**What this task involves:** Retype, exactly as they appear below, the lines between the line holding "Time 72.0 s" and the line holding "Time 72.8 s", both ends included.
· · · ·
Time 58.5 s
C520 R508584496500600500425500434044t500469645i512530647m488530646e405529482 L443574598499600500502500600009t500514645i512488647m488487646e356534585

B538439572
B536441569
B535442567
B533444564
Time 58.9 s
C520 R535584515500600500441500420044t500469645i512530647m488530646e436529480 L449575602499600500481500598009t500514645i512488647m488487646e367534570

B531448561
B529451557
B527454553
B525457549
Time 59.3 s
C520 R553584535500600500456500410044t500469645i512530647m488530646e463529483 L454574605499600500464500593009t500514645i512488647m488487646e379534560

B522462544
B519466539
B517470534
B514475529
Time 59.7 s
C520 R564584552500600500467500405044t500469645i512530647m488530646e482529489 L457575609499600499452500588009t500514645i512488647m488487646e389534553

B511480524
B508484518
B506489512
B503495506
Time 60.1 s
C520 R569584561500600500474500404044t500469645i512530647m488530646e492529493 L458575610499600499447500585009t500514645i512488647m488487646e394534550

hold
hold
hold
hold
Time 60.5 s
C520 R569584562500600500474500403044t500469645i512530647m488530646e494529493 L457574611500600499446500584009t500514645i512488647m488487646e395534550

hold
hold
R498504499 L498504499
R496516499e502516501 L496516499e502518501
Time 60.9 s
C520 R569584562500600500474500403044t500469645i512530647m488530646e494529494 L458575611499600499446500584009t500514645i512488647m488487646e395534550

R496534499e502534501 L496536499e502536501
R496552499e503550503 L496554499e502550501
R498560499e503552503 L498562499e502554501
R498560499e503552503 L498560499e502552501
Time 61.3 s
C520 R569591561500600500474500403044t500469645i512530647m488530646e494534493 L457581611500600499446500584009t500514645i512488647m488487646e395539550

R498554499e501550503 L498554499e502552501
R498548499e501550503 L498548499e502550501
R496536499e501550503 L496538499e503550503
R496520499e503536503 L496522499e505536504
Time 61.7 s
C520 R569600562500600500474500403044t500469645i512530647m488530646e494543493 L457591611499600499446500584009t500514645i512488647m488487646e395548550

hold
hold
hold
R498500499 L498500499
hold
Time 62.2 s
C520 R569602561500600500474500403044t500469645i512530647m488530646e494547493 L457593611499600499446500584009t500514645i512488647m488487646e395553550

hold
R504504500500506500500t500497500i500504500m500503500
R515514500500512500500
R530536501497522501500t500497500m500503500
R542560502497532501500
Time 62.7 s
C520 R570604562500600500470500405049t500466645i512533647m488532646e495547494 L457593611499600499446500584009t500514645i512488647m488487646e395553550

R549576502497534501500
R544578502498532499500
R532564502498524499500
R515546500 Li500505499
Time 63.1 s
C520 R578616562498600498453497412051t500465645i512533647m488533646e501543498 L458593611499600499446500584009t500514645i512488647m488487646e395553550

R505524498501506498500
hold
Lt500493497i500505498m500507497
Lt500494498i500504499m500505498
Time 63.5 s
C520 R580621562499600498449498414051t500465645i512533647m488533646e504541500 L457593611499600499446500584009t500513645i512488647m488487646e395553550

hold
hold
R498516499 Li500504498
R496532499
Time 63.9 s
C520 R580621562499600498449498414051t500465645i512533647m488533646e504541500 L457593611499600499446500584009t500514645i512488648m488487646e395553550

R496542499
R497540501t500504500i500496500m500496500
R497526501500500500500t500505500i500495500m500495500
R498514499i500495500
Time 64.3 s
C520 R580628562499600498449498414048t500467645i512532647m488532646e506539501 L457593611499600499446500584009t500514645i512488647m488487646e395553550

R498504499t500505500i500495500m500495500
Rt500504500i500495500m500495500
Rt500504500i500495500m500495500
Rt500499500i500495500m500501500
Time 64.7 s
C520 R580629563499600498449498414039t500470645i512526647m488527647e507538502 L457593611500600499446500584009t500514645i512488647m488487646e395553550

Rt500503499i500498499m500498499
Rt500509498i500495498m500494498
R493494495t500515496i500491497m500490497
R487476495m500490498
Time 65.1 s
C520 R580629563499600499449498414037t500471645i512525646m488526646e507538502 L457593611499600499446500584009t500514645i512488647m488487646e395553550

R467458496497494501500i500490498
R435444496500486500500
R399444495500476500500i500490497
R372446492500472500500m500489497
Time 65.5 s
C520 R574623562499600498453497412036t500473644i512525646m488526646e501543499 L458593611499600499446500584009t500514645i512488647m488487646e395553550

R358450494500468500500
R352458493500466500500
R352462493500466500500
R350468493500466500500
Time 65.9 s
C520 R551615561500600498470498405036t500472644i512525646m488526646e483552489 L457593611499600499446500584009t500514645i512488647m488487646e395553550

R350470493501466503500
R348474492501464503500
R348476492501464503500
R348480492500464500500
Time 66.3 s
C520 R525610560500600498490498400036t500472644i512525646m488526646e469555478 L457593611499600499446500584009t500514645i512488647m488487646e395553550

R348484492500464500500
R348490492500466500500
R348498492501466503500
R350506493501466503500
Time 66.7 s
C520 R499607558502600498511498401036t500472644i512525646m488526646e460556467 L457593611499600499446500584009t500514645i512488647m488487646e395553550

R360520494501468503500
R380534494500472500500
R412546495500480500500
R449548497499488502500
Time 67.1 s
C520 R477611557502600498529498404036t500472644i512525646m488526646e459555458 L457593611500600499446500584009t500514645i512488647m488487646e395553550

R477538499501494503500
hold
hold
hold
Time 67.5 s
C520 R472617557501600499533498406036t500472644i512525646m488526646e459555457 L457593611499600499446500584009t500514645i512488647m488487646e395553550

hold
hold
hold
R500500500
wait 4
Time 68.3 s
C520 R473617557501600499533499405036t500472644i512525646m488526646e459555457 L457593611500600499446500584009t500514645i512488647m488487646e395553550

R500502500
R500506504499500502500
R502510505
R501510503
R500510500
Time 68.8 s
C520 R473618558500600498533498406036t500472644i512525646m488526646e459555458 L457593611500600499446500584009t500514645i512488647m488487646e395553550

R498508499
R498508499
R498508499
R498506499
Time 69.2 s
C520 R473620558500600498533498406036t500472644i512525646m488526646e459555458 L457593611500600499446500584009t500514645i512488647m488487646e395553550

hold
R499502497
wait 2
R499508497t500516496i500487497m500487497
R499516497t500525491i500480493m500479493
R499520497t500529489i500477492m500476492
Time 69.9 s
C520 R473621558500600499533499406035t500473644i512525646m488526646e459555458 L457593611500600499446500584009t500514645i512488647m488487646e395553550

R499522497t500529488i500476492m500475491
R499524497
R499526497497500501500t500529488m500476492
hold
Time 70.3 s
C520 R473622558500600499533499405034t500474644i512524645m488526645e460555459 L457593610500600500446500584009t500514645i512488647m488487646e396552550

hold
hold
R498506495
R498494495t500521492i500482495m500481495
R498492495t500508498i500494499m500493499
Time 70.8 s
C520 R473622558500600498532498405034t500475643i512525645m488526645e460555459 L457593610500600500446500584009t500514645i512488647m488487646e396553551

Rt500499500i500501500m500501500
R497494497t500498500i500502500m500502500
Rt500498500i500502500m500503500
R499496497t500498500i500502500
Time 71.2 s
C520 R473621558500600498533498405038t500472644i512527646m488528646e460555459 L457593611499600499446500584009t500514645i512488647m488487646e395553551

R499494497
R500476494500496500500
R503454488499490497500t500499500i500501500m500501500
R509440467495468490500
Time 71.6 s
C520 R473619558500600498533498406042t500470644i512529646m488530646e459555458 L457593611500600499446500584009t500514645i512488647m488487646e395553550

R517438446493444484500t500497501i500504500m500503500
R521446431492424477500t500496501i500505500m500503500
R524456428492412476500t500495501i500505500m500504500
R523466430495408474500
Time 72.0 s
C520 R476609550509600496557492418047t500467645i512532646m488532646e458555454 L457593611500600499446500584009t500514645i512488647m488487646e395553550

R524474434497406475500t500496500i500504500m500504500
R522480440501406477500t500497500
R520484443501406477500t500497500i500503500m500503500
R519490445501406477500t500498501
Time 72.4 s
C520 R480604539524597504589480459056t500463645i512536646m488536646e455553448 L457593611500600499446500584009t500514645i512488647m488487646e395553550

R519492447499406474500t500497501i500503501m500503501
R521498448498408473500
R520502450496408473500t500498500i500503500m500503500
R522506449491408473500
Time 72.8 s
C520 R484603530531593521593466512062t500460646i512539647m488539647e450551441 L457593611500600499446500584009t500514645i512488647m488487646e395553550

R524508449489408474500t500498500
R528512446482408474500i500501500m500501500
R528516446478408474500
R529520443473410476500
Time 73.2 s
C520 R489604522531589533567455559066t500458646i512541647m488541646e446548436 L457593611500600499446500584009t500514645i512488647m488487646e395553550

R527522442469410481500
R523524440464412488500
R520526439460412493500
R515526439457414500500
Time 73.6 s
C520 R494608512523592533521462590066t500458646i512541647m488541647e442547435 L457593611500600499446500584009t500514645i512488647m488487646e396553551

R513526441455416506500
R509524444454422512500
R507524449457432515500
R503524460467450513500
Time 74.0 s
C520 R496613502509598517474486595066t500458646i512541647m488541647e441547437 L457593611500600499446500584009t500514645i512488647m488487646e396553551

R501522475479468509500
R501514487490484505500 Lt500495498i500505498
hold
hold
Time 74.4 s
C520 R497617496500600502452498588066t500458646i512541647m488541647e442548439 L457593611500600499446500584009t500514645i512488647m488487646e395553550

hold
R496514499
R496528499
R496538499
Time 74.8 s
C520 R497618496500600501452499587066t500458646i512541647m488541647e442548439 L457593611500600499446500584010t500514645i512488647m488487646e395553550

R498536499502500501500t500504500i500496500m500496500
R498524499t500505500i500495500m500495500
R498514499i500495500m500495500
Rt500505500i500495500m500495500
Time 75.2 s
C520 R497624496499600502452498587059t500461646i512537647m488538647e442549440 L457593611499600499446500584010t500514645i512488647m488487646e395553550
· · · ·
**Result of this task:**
Time 72.0 s
C520 R476609550509600496557492418047t500467645i512532646m488532646e458555454 L457593611500600499446500584009t500514645i512488647m488487646e395553550

R524474434497406475500t500496500i500504500m500504500
R522480440501406477500t500497500
R520484443501406477500t500497500i500503500m500503500
R519490445501406477500t500498501
Time 72.4 s
C520 R480604539524597504589480459056t500463645i512536646m488536646e455553448 L457593611500600499446500584009t500514645i512488647m488487646e395553550

R519492447499406474500t500497501i500503501m500503501
R521498448498408473500
R520502450496408473500t500498500i500503500m500503500
R522506449491408473500
Time 72.8 s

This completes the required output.